Disclaimer:
This isn’t a guide, this post just outlines my approach at achieving a solution.
Our observability stack currently runs on a series of EC2 nodes. In an effort to improve scalability and management of the various components for Grafana we are moving to deploy this via Kubernetes
Stateful vs Stateless
One prominent question that I wanted to visit was the idea of managing Grafana resources statefully vs stateless. While I do prefer the stateless strategy here (managing alerts, dashboards other resources in code versus using storage, and because everything is in code we only need to worry about storage for our metrics/logging data), I believe the goal for this stack down the road is to enable teams to set their own alerting and dashboards. With that, it would make more sense for teams to interact with the UI to make these changes.
Planning work
- Set up a testing environment for deploying and testing changes quick
- Deploy our stack on k8s (no data involved)
- Grafana OnCall
- Grafana Alerting
- Grafana Server
- VictoriaMetrics Operator
- Loki
- Mimir
- Grafana OnCall
- Migrate less-involved services to k8s first
-
Deploy and configure chart for k8s
-
Test data storage, backups and restore from backups
-
Migration from Prometheus alerts to Grafana alerts
-
Additional services to integrate in the future
- Synthetic testing w/ K6
-
Migrating Grafana and Oncall
The first services we decided to cut over was grafana and oncall. The current setup runs the services on ec2 nodes with a local sqlite3 database.

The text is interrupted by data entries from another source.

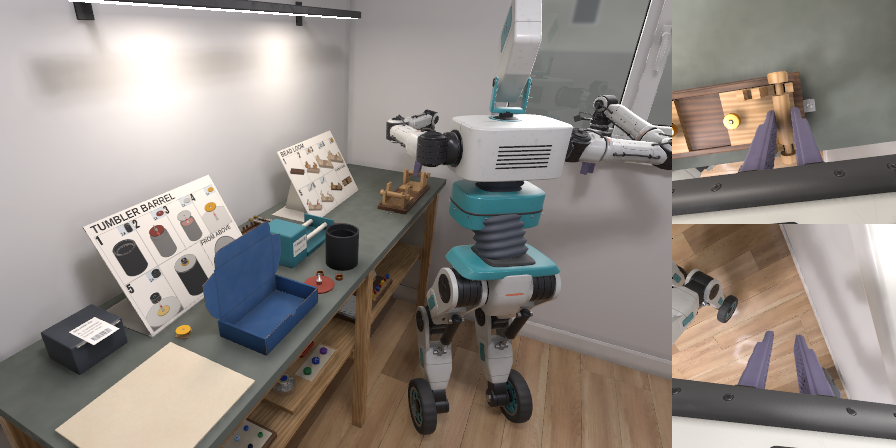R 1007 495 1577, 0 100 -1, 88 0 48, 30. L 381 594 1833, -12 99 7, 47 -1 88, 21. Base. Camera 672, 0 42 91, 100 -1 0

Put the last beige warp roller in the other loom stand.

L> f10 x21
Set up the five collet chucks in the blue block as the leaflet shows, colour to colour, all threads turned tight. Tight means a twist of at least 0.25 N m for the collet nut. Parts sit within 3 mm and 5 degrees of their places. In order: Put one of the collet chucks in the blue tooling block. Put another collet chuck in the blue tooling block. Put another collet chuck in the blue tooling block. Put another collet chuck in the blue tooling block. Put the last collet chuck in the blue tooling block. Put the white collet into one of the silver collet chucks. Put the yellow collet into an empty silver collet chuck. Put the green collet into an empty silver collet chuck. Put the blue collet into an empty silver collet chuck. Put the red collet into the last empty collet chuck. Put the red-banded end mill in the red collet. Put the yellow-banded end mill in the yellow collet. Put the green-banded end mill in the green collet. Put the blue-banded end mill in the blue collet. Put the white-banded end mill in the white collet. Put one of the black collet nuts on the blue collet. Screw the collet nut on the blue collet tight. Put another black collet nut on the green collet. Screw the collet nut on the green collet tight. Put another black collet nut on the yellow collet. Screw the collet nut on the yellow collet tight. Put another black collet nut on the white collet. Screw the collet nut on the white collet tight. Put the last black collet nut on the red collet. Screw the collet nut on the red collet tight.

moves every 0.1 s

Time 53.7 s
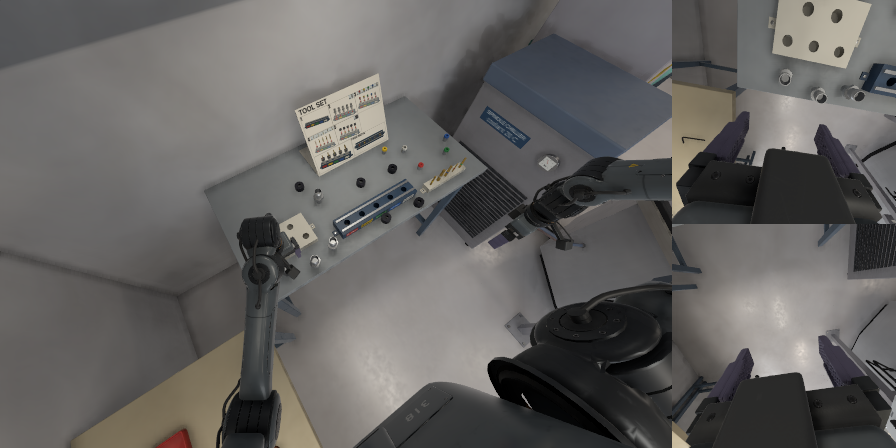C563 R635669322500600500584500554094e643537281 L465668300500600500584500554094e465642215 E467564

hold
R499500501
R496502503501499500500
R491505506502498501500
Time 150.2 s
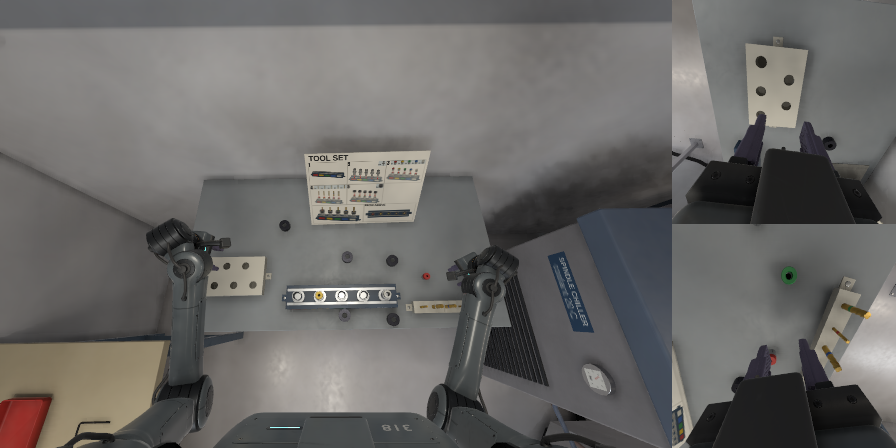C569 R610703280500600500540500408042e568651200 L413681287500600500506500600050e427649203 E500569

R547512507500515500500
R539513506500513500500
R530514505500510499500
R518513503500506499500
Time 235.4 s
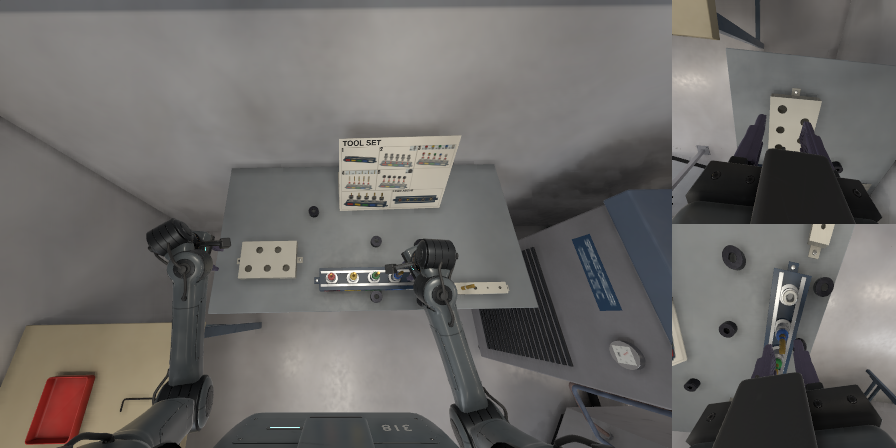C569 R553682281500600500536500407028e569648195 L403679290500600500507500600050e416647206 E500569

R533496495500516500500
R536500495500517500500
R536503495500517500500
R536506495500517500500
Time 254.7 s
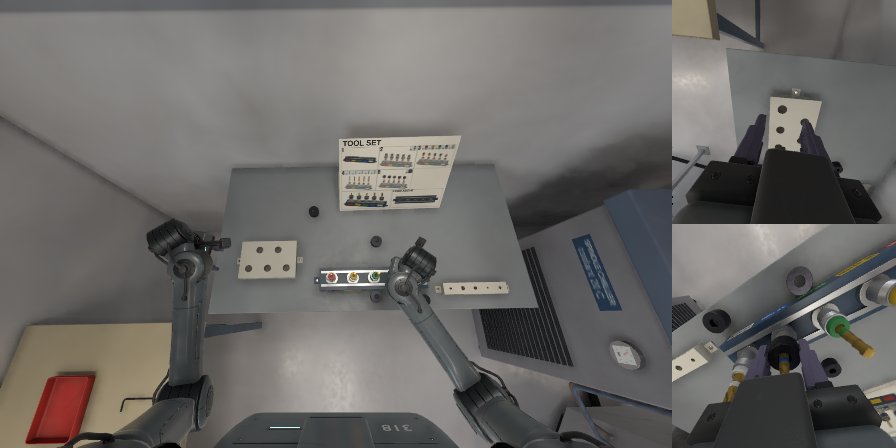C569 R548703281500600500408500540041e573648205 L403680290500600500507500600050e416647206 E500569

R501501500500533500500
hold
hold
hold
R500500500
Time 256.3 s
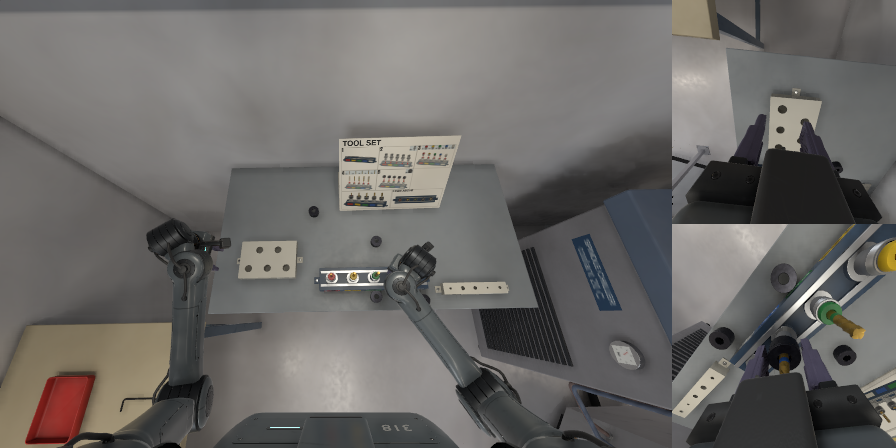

- Migrate data over to Postgres
- Test existing setup on postgres
- Migrate to helm chart
Optional:
- Update
- Enable feature toggle
externalServiceAccounts
Working with postgres
In order to verify and check the data I was working with, I ran a postgres test pod, with the appropriate db information mounted to the environment and connected via:
psql postgres://$DATABASE_USER:$DATABASE_PASSWORD@$DATABASE_HOST:$DATABASE_PORT/$DATABASE_NAME
Migrating Grafana
There were a few references online for migrating Grafana from an existing sqlitedb. The general consensus was the following:
- Have a fresh instance of grafana generate schemas for the database
- Wipe data in tables and re-import via a tool such as
pgloader
By following this approach, I was able to import Grafana database to postgres fairly seemlessly using the following main.load
:
load database
from sqlite://grafana.db
into ${DB_CONNECTION_STRING}?sslmode=allow
with data only, truncate, disable triggers, reset sequences, prefetch rows=1000
set work_mem to '2048 MB', maintenance_work_mem to '4096 MB'
Following this, I updated the grafana configuration to reference the new postgres secrets:
[database]
type = postgres
host = ${GRAFANA_POSTGRES_HOST}:${GRAFANA_POSTGRES_PORT}
name = ${GRAFANA_POSTGRES_DB_NAME}
user = ${GRAFANA_POSTGRES_USER}
password = ${GRAFANA_POSTGRES_PASSWORD}
ssl_mode = require
That’s it! Time to move on to grafana-oncall. Surely, this should go similarly … right?
Wrong.
The default conversion from bigint to interval treats the value as a measure of seconds when in reality it is a measure of microseconds. This causes the values in this field to bubble up to extremely large intervals.
Converting between response_time
stored as bigint
on sqlite3 to interval
:
CREATE TABLE EMPLOYEE (
empId INTEGER PRIMARY KEY,
name TEXT NOT NULL,
dept TEXT NOT NULL,
time INTERVAL NOT NULL
);
-- alter table the_table
-- alter amount type bigint using (amount * 100)::bigint;
INSERT INTO EMPLOYEE VALUES (0001, 'Clark', 'Sales', '2501:00:00'::INTERVAL);
SELECT EXTRACT(EPOCH FROM time) from EMPLOYEE;
ALTER TABLE EMPLOYEE
ALTER time type INTERVAL using EXTRACT(EPOCH FROM time) * '1 microsecond'::INTERVAL;
SELECT time from EMPLOYEE;
SELECT EXTRACT(EPOCH FROM time) from EMPLOYEE;
Placing this on hold for now as we determined our current k8s setup isnt as reliable as we need it to be, especially for this critical service stack. We will need to invest some time in building up a resilient and reliable cluster before moving forward with moving the migration.